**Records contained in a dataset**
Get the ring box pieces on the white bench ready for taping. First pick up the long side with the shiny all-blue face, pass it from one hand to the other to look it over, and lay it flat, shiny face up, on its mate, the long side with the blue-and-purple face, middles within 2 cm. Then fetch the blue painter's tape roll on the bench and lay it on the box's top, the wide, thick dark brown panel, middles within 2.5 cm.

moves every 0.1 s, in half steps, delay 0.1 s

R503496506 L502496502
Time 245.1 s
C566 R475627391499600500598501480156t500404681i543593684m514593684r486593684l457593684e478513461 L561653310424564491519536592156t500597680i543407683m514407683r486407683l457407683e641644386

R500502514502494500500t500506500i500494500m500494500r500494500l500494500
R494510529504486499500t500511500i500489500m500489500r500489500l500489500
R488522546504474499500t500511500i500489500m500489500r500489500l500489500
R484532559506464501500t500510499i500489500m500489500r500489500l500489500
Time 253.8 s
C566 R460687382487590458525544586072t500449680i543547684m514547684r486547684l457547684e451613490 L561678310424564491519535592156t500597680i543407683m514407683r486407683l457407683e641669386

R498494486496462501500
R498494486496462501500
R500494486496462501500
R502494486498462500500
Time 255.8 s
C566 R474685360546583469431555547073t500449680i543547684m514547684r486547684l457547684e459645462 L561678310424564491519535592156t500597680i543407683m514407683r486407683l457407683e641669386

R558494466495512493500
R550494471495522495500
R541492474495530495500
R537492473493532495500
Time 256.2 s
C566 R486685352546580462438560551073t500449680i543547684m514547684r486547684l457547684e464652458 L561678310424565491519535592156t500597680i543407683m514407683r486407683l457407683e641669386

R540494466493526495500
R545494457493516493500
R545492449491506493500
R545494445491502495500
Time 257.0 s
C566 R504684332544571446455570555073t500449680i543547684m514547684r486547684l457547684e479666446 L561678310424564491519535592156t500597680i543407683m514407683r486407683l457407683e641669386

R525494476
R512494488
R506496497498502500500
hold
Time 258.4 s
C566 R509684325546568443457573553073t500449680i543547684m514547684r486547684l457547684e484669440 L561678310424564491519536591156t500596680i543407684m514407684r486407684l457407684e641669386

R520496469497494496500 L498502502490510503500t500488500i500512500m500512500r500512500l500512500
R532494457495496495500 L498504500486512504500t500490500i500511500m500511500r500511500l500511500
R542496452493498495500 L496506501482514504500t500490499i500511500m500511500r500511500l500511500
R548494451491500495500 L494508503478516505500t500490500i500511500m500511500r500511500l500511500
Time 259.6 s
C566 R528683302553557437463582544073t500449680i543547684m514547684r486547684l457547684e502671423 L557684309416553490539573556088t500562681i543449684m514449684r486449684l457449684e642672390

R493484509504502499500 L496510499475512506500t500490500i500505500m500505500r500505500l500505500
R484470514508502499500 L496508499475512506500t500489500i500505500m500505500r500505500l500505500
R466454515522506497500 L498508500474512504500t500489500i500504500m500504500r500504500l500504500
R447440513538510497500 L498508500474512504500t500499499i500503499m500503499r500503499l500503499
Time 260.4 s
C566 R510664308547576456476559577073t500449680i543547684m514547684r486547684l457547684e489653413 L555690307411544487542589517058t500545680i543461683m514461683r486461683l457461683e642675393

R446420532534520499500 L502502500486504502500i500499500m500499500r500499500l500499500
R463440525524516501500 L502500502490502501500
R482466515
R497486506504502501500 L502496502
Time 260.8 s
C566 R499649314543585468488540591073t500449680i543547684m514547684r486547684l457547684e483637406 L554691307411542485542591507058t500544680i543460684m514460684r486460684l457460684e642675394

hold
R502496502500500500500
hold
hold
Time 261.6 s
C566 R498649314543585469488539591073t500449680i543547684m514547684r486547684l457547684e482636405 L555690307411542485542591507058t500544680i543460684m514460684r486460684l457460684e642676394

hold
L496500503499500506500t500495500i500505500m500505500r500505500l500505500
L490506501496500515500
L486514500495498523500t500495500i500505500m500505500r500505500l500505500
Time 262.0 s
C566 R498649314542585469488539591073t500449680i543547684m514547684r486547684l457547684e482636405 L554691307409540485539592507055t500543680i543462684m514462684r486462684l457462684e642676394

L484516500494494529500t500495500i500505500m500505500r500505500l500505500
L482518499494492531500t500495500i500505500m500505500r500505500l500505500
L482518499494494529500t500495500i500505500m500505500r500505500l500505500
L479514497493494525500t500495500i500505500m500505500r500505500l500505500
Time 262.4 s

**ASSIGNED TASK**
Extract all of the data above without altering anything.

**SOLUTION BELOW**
Get the ring box pieces on the white bench ready for taping. First pick up the long side with the shiny all-blue face, pass it from one hand to the other to look it over, and lay it flat, shiny face up, on its mate, the long side with the blue-and-purple face, middles within 2 cm. Then fetch the blue painter's tape roll on the bench and lay it on the box's top, the wide, thick dark brown panel, middles within 2.5 cm.

moves every 0.1 s, in half steps, delay 0.1 s

R503496506 L502496502
Time 245.1 s
C566 R475627391499600500598501480156t500404681i543593684m514593684r486593684l457593684e478513461 L561653310424564491519536592156t500597680i543407683m514407683r486407683l457407683e641644386

R500502514502494500500t500506500i500494500m500494500r500494500l500494500
R494510529504486499500t500511500i500489500m500489500r500489500l500489500
R488522546504474499500t500511500i500489500m500489500r500489500l500489500
R484532559506464501500t500510499i500489500m500489500r500489500l500489500
Time 253.8 s
C566 R460687382487590458525544586072t500449680i543547684m514547684r486547684l457547684e451613490 L561678310424564491519535592156t500597680i543407683m514407683r486407683l457407683e641669386

R498494486496462501500
R498494486496462501500
R500494486496462501500
R502494486498462500500
Time 255.8 s
C566 R474685360546583469431555547073t500449680i543547684m514547684r486547684l457547684e459645462 L561678310424564491519535592156t500597680i543407683m514407683r486407683l457407683e641669386

R558494466495512493500
R550494471495522495500
R541492474495530495500
R537492473493532495500
Time 256.2 s
C566 R486685352546580462438560551073t500449680i543547684m514547684r486547684l457547684e464652458 L561678310424565491519535592156t500597680i543407683m514407683r486407683l457407683e641669386

R540494466493526495500
R545494457493516493500
R545492449491506493500
R545494445491502495500
Time 257.0 s
C566 R504684332544571446455570555073t500449680i543547684m514547684r486547684l457547684e479666446 L561678310424564491519535592156t500597680i543407683m514407683r486407683l457407683e641669386

R525494476
R512494488
R506496497498502500500
hold
Time 258.4 s
C566 R509684325546568443457573553073t500449680i543547684m514547684r486547684l457547684e484669440 L561678310424564491519536591156t500596680i543407684m514407684r486407684l457407684e641669386

R520496469497494496500 L498502502490510503500t500488500i500512500m500512500r500512500l500512500
R532494457495496495500 L498504500486512504500t500490500i500511500m500511500r500511500l500511500
R542496452493498495500 L496506501482514504500t500490499i500511500m500511500r500511500l500511500
R548494451491500495500 L494508503478516505500t500490500i500511500m500511500r500511500l500511500
Time 259.6 s
C566 R528683302553557437463582544073t500449680i543547684m514547684r486547684l457547684e502671423 L557684309416553490539573556088t500562681i543449684m514449684r486449684l457449684e642672390

R493484509504502499500 L496510499475512506500t500490500i500505500m500505500r500505500l500505500
R484470514508502499500 L496508499475512506500t500489500i500505500m500505500r500505500l500505500
R466454515522506497500 L498508500474512504500t500489500i500504500m500504500r500504500l500504500
R447440513538510497500 L498508500474512504500t500499499i500503499m500503499r500503499l500503499
Time 260.4 s
C566 R510664308547576456476559577073t500449680i543547684m514547684r486547684l457547684e489653413 L555690307411544487542589517058t500545680i543461683m514461683r486461683l457461683e642675393

R446420532534520499500 L502502500486504502500i500499500m500499500r500499500l500499500
R463440525524516501500 L502500502490502501500
R482466515
R497486506504502501500 L502496502
Time 260.8 s
C566 R499649314543585468488540591073t500449680i543547684m514547684r486547684l457547684e483637406 L554691307411542485542591507058t500544680i543460684m514460684r486460684l457460684e642675394

hold
R502496502500500500500
hold
hold
Time 261.6 s
C566 R498649314543585469488539591073t500449680i543547684m514547684r486547684l457547684e482636405 L555690307411542485542591507058t500544680i543460684m514460684r486460684l457460684e642676394

hold
L496500503499500506500t500495500i500505500m500505500r500505500l500505500
L490506501496500515500
L486514500495498523500t500495500i500505500m500505500r500505500l500505500
Time 262.0 s
C566 R498649314542585469488539591073t500449680i543547684m514547684r486547684l457547684e482636405 L554691307409540485539592507055t500543680i543462684m514462684r486462684l457462684e642676394

L484516500494494529500t500495500i500505500m500505500r500505500l500505500
L482518499494492531500t500495500i500505500m500505500r500505500l500505500
L482518499494494529500t500495500i500505500m500505500r500505500l500505500
L479514497493494525500t500495500i500505500m500505500r500505500l500505500
Time 262.4 s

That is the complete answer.